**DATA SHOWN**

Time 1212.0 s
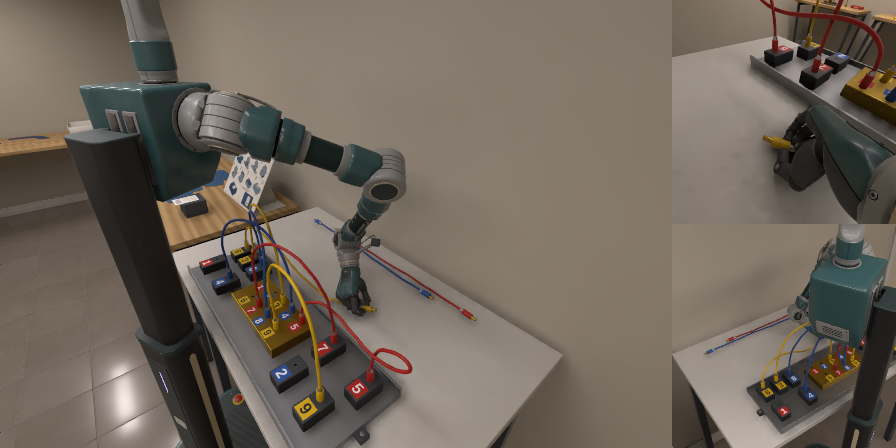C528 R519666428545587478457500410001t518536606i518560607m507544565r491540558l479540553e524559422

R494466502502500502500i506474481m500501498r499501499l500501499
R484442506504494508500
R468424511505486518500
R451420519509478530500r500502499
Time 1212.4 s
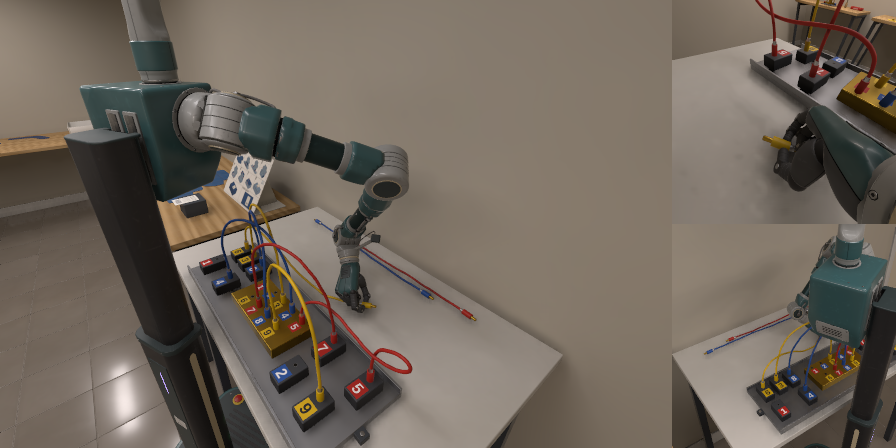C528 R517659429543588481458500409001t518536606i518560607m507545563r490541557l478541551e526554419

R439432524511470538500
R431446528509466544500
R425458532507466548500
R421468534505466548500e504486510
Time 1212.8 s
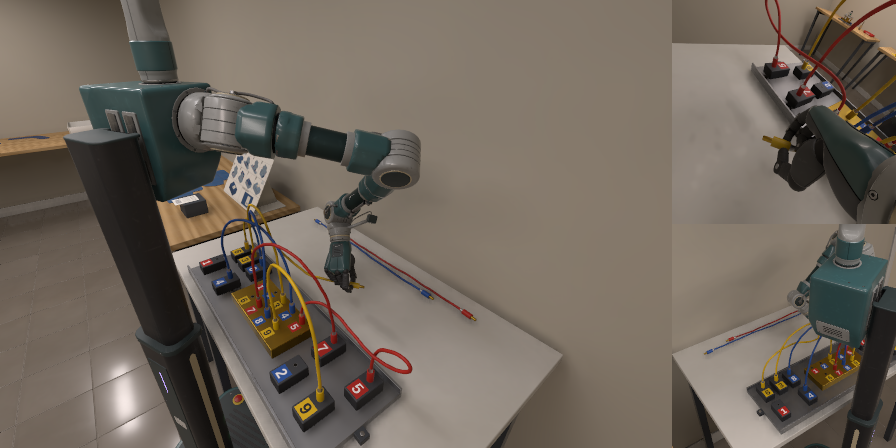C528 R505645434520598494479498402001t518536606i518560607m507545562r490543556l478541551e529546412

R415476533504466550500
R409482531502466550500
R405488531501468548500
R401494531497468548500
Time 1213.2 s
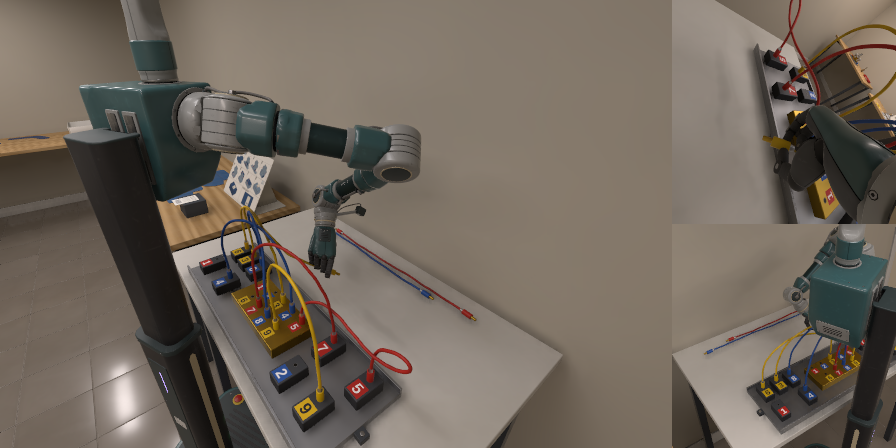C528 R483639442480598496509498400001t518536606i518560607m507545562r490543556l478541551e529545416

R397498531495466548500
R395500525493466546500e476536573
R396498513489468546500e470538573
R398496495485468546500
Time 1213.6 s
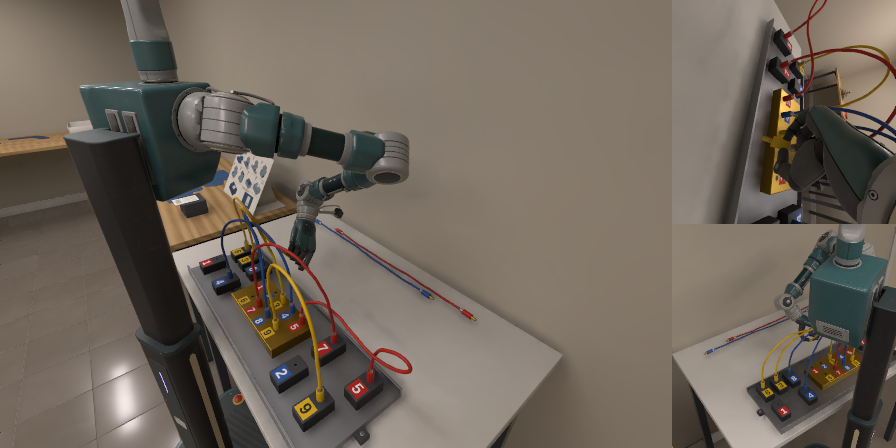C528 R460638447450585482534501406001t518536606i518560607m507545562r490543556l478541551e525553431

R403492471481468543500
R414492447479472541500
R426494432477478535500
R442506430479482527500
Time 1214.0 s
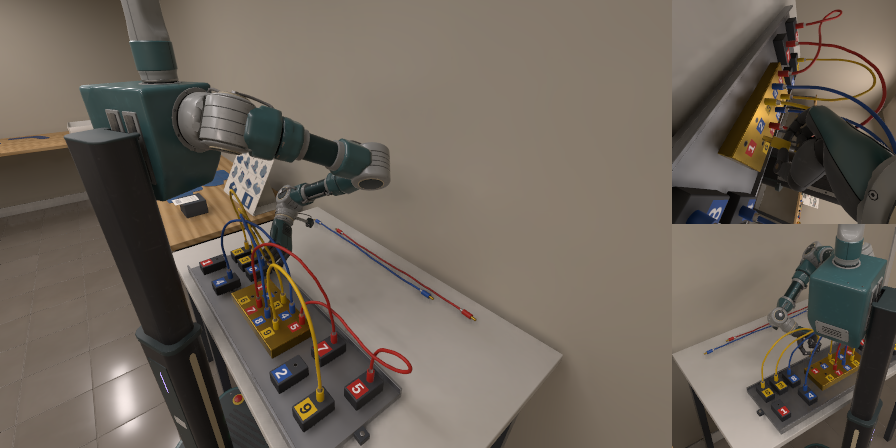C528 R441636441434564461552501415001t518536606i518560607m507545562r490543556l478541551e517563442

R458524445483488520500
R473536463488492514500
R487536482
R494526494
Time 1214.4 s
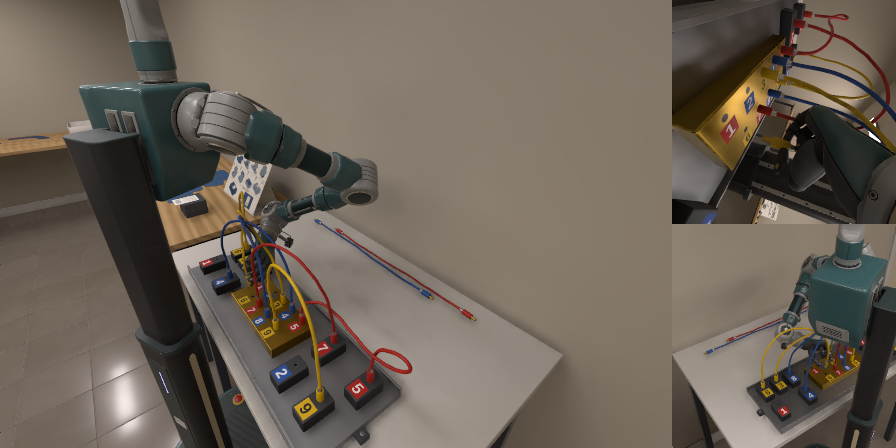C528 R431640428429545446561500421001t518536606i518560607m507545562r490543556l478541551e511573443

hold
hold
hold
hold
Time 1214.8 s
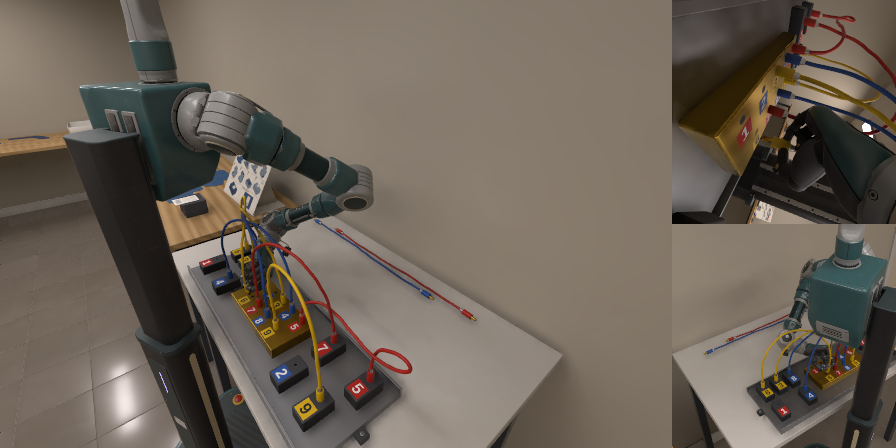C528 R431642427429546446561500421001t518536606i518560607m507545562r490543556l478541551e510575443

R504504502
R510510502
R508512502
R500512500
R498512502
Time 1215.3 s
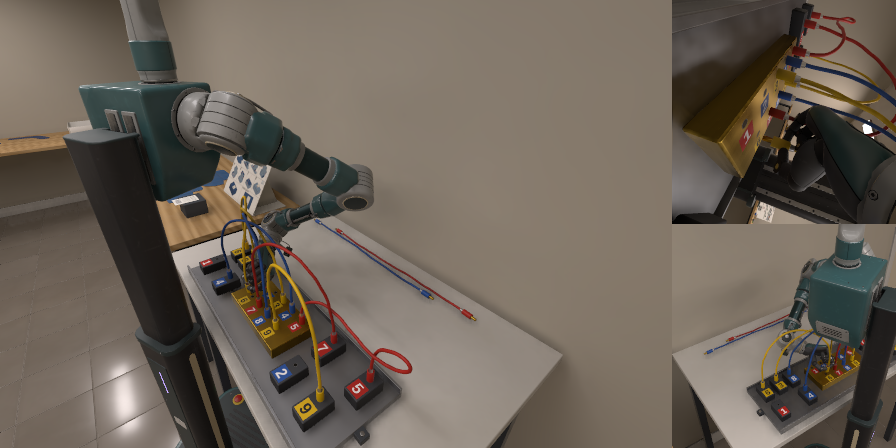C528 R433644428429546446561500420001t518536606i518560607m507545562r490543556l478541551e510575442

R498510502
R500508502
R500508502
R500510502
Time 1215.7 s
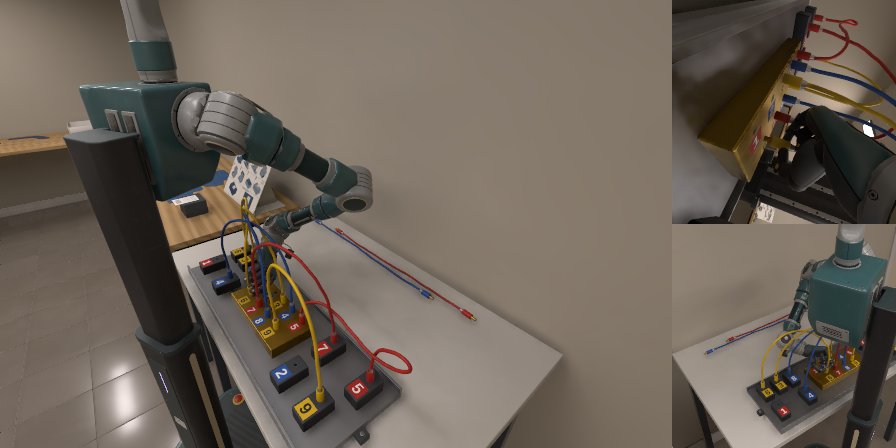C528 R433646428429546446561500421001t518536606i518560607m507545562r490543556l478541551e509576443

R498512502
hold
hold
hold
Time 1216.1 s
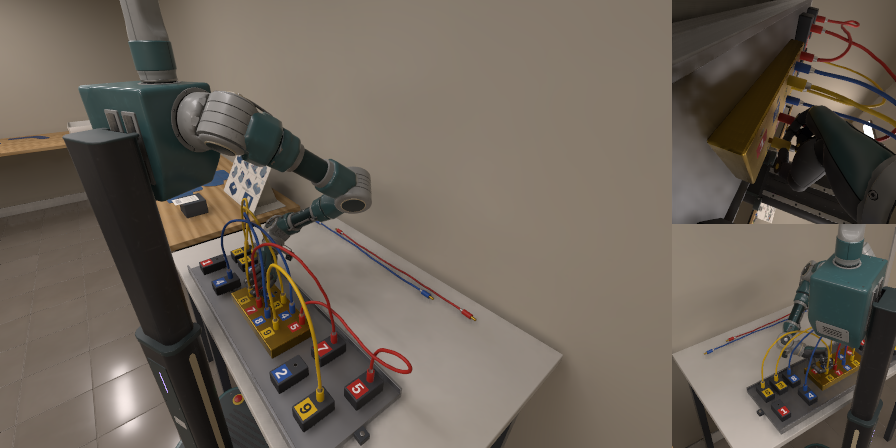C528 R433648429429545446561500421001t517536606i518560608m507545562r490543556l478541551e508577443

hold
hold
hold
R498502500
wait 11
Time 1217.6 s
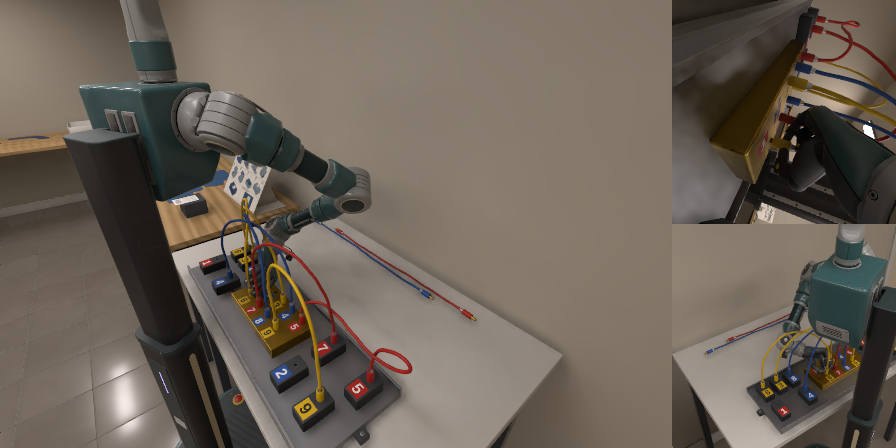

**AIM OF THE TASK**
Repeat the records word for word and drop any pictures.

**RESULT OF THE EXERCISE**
Time 1212.0 s
C528 R519666428545587478457500410001t518536606i518560607m507544565r491540558l479540553e524559422

R494466502502500502500i506474481m500501498r499501499l500501499
R484442506504494508500
R468424511505486518500
R451420519509478530500r500502499
Time 1212.4 s
C528 R517659429543588481458500409001t518536606i518560607m507545563r490541557l478541551e526554419

R439432524511470538500
R431446528509466544500
R425458532507466548500
R421468534505466548500e504486510
Time 1212.8 s
C528 R505645434520598494479498402001t518536606i518560607m507545562r490543556l478541551e529546412

R415476533504466550500
R409482531502466550500
R405488531501468548500
R401494531497468548500
Time 1213.2 s
C528 R483639442480598496509498400001t518536606i518560607m507545562r490543556l478541551e529545416

R397498531495466548500
R395500525493466546500e476536573
R396498513489468546500e470538573
R398496495485468546500
Time 1213.6 s
C528 R460638447450585482534501406001t518536606i518560607m507545562r490543556l478541551e525553431

R403492471481468543500
R414492447479472541500
R426494432477478535500
R442506430479482527500
Time 1214.0 s
C528 R441636441434564461552501415001t518536606i518560607m507545562r490543556l478541551e517563442

R458524445483488520500
R473536463488492514500
R487536482
R494526494
Time 1214.4 s
C528 R431640428429545446561500421001t518536606i518560607m507545562r490543556l478541551e511573443

hold
hold
hold
hold
Time 1214.8 s
C528 R431642427429546446561500421001t518536606i518560607m507545562r490543556l478541551e510575443

R504504502
R510510502
R508512502
R500512500
R498512502
Time 1215.3 s
C528 R433644428429546446561500420001t518536606i518560607m507545562r490543556l478541551e510575442

R498510502
R500508502
R500508502
R500510502
Time 1215.7 s
C528 R433646428429546446561500421001t518536606i518560607m507545562r490543556l478541551e509576443

R498512502
hold
hold
hold
Time 1216.1 s
C528 R433648429429545446561500421001t517536606i518560608m507545562r490543556l478541551e508577443

hold
hold
hold
R498502500
wait 11
Time 1217.6 s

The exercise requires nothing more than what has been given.